In 2005, Senator Reid announced a $750,000 Economic Development grant was awarded to the City and the Foundation to rebuild the track from Hiline Junction to McGill Junction. In the spring of 2008, the project was ready to begin. Dennis Winger stepped up to the plate to serve as Project Manager and Leonard Cassieri was Construction Manager. The project started at Hiline Junction and headed north. The first tasks were grading a service road and removing brush from the tracks. In nine years, the track was overgrown with sagebrush. Crews started in March removing the sage. Then truckload after truckload of ties showed up along with spikes, joint bars, bolts, and a couple pieces of rail.

Crews then started removing the worn-out ties and inserting new ones. Following the tie gang was the plate gang that reset the tie plates on the tie. Then came the spiking gang, spiking four spikes to every tie. Slowly, the crews made there way south. After a mile of track had been spiked then came the ballast trains.

This was the dirtiest and most dangerous part of the job. Five ballast cars were filled with 60 tons of ballast each. At this point, the track looked like two thin ribbons of spaghetti twisting and turning down the hill.

The ballast train started at Hiline Junction. At the car farthest from the engine, a man on either side of the train opens the dump doors under the car. A signal is given to the engineer and slowly the train is pushed down the hill. Great big plumes of dust boil out of the car. The wind comes and blows the dust everywhere. It's hot, dusty, and dangerous. The men on either side of the train walk slowly dumping the ballast, opening the doors a little more as the ballast starts to run out. The dust is everywhere. And it is so thick you can't see the train at times. Once a car is emptied, then the next car is dumped, until 600,000 pounds of ballast have been dumped. The process starts all over again and another 600,000 pounds of ballast is dumped.

After the empty ballast train pulls away, what's on the ground doesn't look like track. Now the two thin ribbons of spaghetti twisting and turning down the hill are buried up to the tops of the rail under rock.

Now you wonder just how is this going to turn out. The magic is the next two pieces of equipment: the ballast regulator and the tamper. The ballast regulator spreads the ballast out so the tamper can then tamp it under the ties. Slowly the two strands of spaghetti are turned into a railroad. The dips, bends, and humps are removed by the tamper. And the ballast regulator follows behind smoothing everything out. The transition is magical. What were two strands of spaghetti is transformed into a railroad. Ballast tamped tightly under new ties. The rails straighten and gauged. And finally, the ballast is groomed with a defined shoulder.

Locomotive 204 is shoving a ballast train towards the Club 50 crossing. This is the first time a train has been on this section of track since 1999. (Locomotive 204 was one of the BHP locomotives that hauled ore trains over this section of railroad.)

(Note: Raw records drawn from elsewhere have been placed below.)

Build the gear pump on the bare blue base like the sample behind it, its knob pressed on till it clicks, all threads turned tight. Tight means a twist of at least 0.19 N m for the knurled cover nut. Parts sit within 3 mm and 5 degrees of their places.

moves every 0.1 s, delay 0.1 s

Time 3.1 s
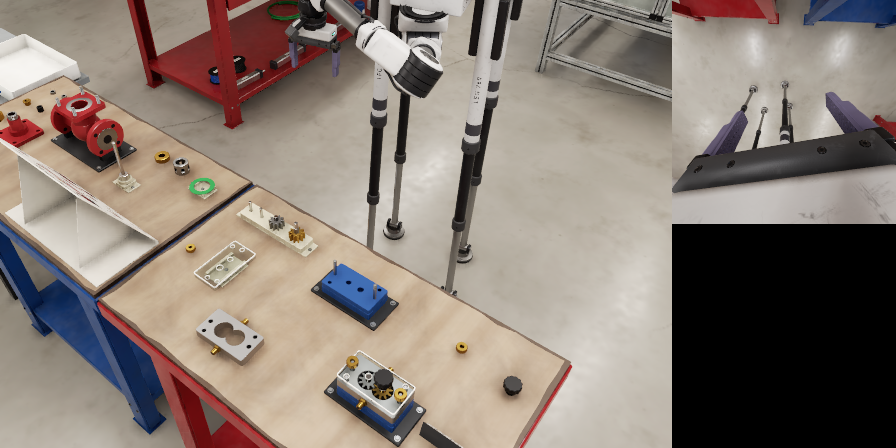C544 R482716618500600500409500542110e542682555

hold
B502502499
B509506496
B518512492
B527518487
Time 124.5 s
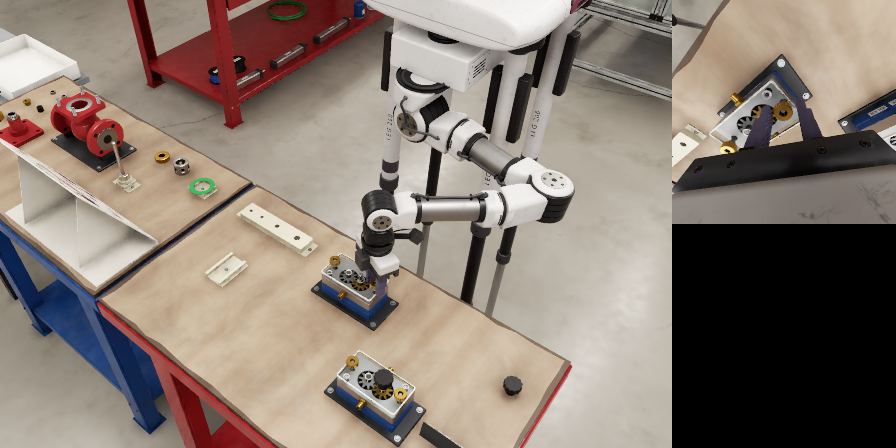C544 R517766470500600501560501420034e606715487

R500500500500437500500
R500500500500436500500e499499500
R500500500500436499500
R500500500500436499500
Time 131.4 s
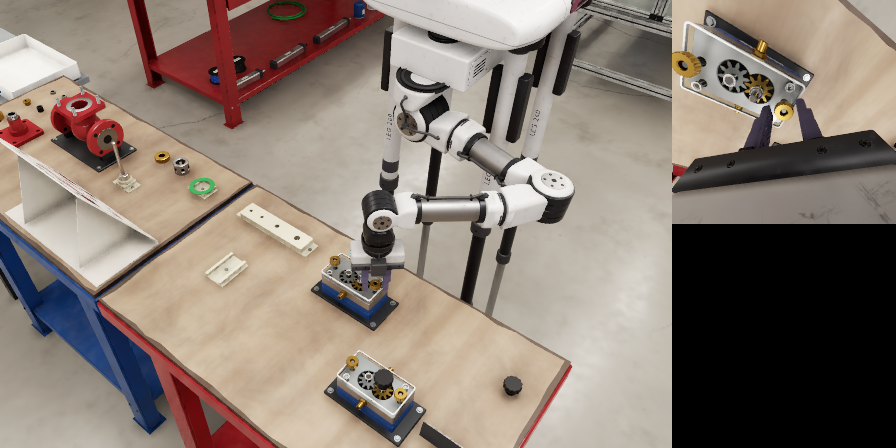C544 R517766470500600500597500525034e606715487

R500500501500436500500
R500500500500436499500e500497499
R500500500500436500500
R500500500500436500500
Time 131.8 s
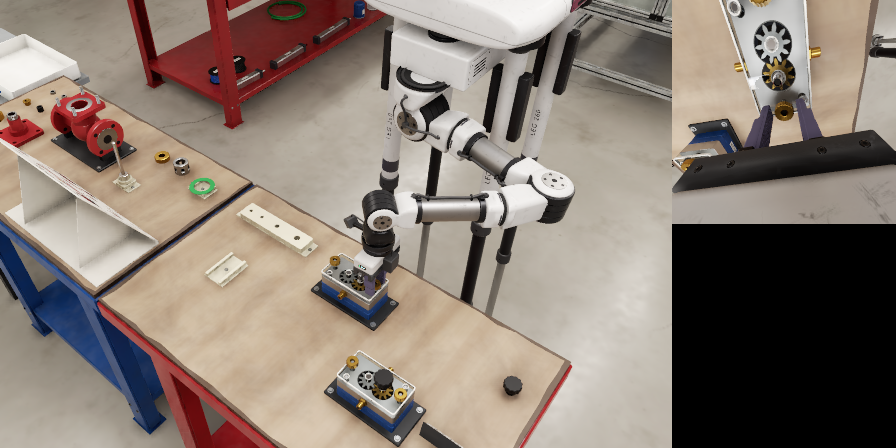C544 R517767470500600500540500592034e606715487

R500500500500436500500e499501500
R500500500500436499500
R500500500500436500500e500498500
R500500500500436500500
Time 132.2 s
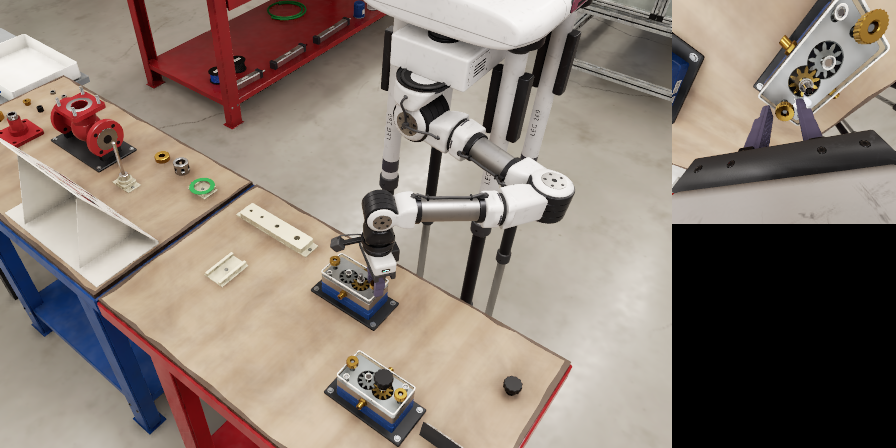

We're not quite to McGill Junction yet; we're close. Our next challenge is where the track crosses US Highway 93. Called the Club 50 crossing, the crossing is failing. The track and roadway are just about to the end of their service life. Plans have been developed and the project has been released for bidding. The new Club 50 crossing will be built to current specifications, 136-pound rail as opposed to 70-pound rail. The road surface will have concrete panels. And instead of just two sets of flashing lights, there will be lights and gates.

Once this project is complete, it's on to McGill Junction. By bringing the southern third of the railroad into compliance, we are ready for the rebuilding of the northern two-thirds of the railroad. Then Ely will once again be connected to the national rail system. In this era of high fuel costs railroads are the most fuel-efficient method of moving large quantities of freight and material. The City and the Foundation are on the verge of completing the first step in this project. With the track rebuilt to McGill Junction, we'll be ready to tie into the reconstructed portion of the track that LA owned. And once this happens, Ely and White Pine County can reap the benefits of low cost rail transportation.